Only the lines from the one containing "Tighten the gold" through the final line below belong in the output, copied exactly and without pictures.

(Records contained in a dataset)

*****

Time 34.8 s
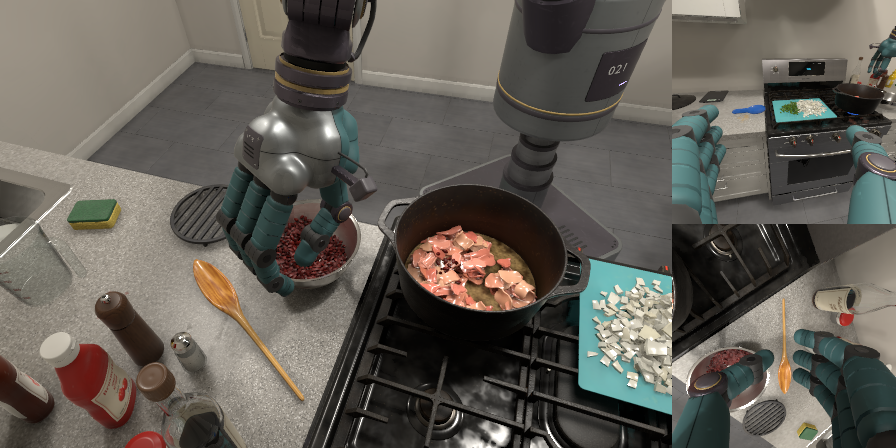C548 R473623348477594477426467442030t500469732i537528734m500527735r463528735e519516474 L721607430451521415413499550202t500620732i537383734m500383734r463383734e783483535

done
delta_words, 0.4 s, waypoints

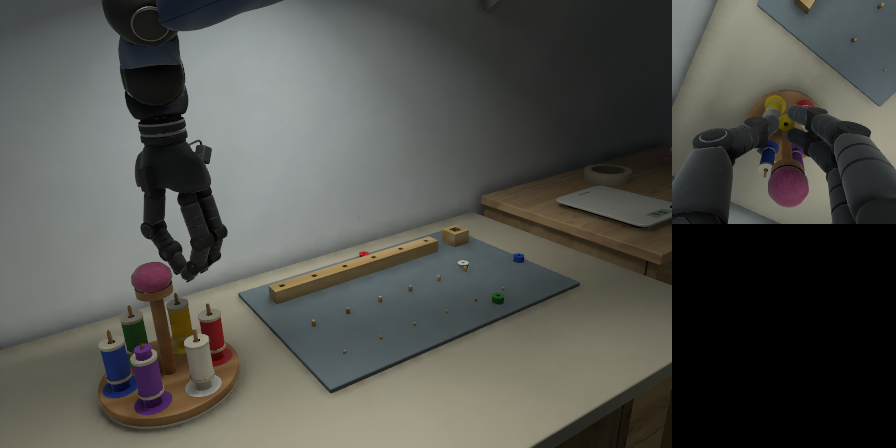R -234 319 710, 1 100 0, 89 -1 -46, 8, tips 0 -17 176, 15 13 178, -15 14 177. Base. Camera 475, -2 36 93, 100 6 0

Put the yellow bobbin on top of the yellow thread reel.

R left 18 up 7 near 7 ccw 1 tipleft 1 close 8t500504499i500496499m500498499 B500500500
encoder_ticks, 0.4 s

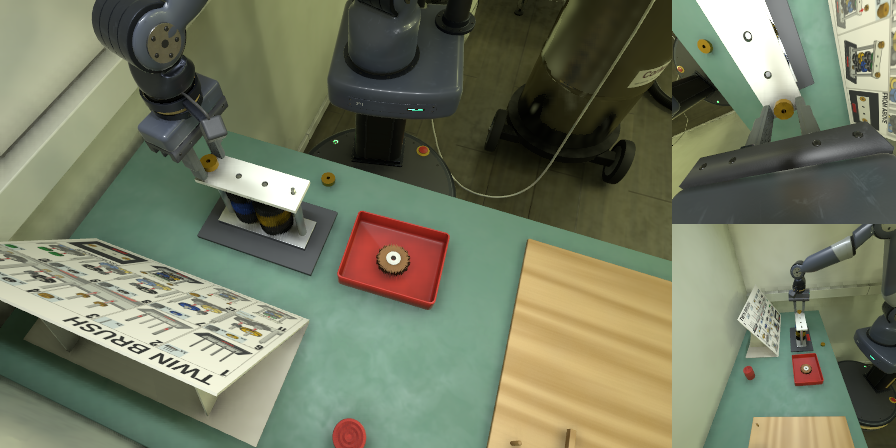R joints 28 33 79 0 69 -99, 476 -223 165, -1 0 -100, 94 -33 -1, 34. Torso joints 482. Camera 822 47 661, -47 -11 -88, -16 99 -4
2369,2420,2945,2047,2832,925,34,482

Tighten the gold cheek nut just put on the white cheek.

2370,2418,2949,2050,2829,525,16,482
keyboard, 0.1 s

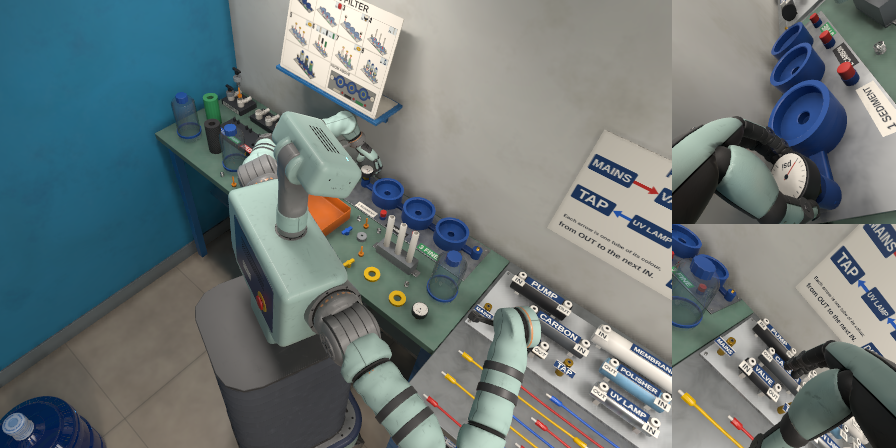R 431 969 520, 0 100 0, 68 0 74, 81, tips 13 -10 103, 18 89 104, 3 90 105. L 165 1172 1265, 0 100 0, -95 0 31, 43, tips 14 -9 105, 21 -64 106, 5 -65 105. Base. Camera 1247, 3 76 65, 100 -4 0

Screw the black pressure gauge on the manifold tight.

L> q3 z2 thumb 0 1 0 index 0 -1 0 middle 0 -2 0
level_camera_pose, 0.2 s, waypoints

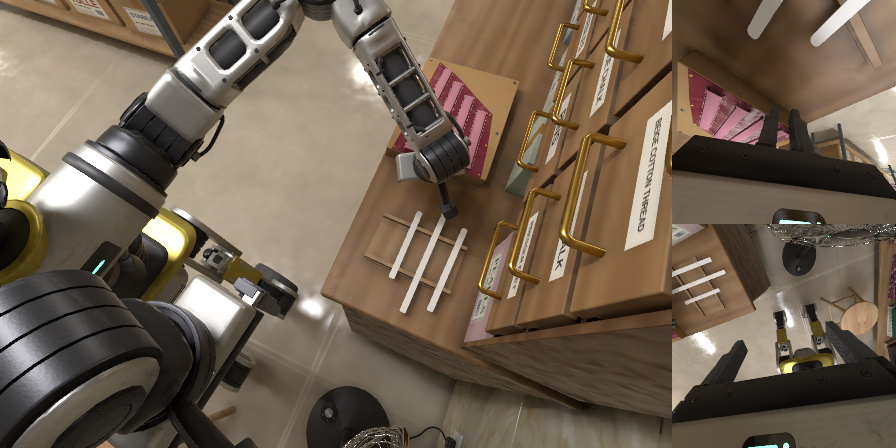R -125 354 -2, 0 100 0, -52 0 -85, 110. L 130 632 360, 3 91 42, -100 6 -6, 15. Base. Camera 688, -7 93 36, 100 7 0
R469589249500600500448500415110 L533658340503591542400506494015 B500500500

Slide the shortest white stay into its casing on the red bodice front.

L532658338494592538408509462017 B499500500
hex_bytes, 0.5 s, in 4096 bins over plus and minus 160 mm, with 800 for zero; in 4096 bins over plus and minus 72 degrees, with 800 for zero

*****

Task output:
Tighten the gold cheek nut just put on the white cheek.

2370,2418,2949,2050,2829,525,16,482
keyboard, 0.1 s

R 431 969 520, 0 100 0, 68 0 74, 81, tips 13 -10 103, 18 89 104, 3 90 105. L 165 1172 1265, 0 100 0, -95 0 31, 43, tips 14 -9 105, 21 -64 106, 5 -65 105. Base. Camera 1247, 3 76 65, 100 -4 0

Screw the black pressure gauge on the manifold tight.

L> q3 z2 thumb 0 1 0 index 0 -1 0 middle 0 -2 0
level_camera_pose, 0.2 s, waypoints

R -125 354 -2, 0 100 0, -52 0 -85, 110. L 130 632 360, 3 91 42, -100 6 -6, 15. Base. Camera 688, -7 93 36, 100 7 0
R469589249500600500448500415110 L533658340503591542400506494015 B500500500

Slide the shortest white stay into its casing on the red bodice front.

L532658338494592538408509462017 B499500500
hex_bytes, 0.5 s, in 4096 bins over plus and minus 160 mm, with 800 for zero; in 4096 bins over plus and minus 72 degrees, with 800 for zero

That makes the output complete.